Erinnerungen
Es war Sommersonnenwende. Die kürzeste Nacht des Jahres.
Meine mittlere Schwester und ich saßen im Auto. Wir waren auf dem Weg zur Küste. Es war Mitternacht, doch wir waren schon so hoch, das wir nach wie vor den schmalen erleuchteten Rand gesehen haben, die Sonne ist geht in dieser Nacht nicht völlig unter.
Wir sprachen nicht viel. Es war uns nicht danach. Ab und an ein paar Worte, kurze Erinnerungsfetzen, ansonsten Stille. Ich hielt die Hand, die sie bei der stetigen Autofahrt nicht fürs Schalten benötigte. Wir beide brauchten das.
Wir waren auf dem Weg zu meinem Großvater. Er war der letzte seiner Generation. Ich hatte nachmittags desselben Tages noch mit ihm gesprochen, es war sein letztes Telefonat. Wir wussten, das es nicht mehr lange dauerte, er war schwer herzkrank und hatte eigentlich seit dem Tod meiner Großmutter den Lebensmut verloren.
In dieser Nacht fuhren wir zum letzten mal in das Haus, dass ich als Kind so oft besucht habe. Denn mein Großvater war gestorben.
Leise Musik dudelte aus dem Radio. Wir beide hörten nur halbherzig zu. Doch dann kam ein bestimmter Song und meine Schwester fuhr auf den nächsten Parkplatz und wir beide lage uns in den Armen und weinten, trauerten auch um das Ende einer Kindheit.

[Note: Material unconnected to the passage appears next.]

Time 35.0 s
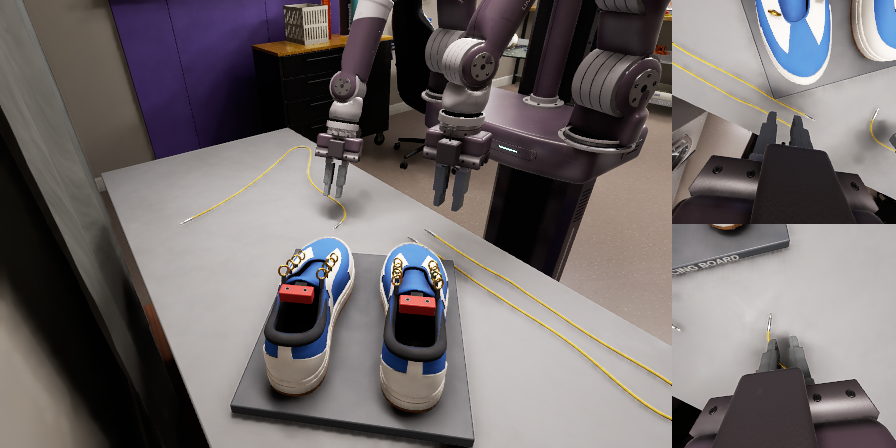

Weder die Nacht noch die Fahrt werde ich je vergessen. Und jedesmal, wenn ich das Lied höre, muss ich an diese Fahrt denken. Lange ist es her. Doch manche Dinge vergisst man nie.

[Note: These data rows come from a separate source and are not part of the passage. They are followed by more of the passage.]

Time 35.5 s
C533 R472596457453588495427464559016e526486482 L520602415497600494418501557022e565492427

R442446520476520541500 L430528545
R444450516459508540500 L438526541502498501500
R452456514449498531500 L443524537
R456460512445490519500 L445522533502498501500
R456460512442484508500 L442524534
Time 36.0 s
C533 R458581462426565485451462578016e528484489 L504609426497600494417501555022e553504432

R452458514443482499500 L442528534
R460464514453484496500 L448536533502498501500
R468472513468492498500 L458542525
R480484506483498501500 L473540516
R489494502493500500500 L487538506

Veröffentlicht am 30. Oktober 2013, in Persönliches. Setze ein Lesezeichen auf den Permalink. 2 Kommentare.
*sniff*
Also ehrlich, dieser Song ist recht „mittelmäßig“, hat meine Gitarrenschüler, diejenigen, die nicht viel mehr wollten oder konnten, viel zu oft gequält. 5 Schüler in grausamen Gruppenunterricht versuchen dieses Lied zu „singen“ und zu „spielen“. Ein echter Horror und didaktisch mehr als fragwürdig.
Nun aber hat dieser Song eine weitere Bedeutung. Songs beeinflussen uns – besonders die einfachen Songs. Und deshalb ist es Recht so und meine Wertung fragwürdig.
Ich würde es so formulieren: Dein Großvater dürfte zufrieden mit seinen Enkelinnen, sowohl mit ihrer Erinnerung als auch mit der Formulierung oben, sein. Dein Großvater nimmt nun an einem ultimativem Konzert, wir „sprachen“ darüber letztlich, teil. In einer magischen Form ist er ganz sicher präsent, beeinflusst Euer Leben bis heute genau so, wie in der Zukunft. Wenigstens wenn dieser Song läuft, wird das ganz offensichtlich.
Ganz egal, ob das logisch ist, ob es dem Verstand von heute entspricht, es ist eine Wahrheit, eine unzulässig vereinfachte Wahrheit, ganz wie dieser Song, doch immer noch eine Wahrheit. Das ist der Stoff für Geschichten (hint) und damit eine Botschaft. Wenn ich das erklären würde, dann wäre die Magie dahin. Frag‘ mich also nicht. Frag‘ Deinen Großvater, erhalte die Magie und schreib es auf.
Ja, das würde ich wirklich vorschlagen. Schreib!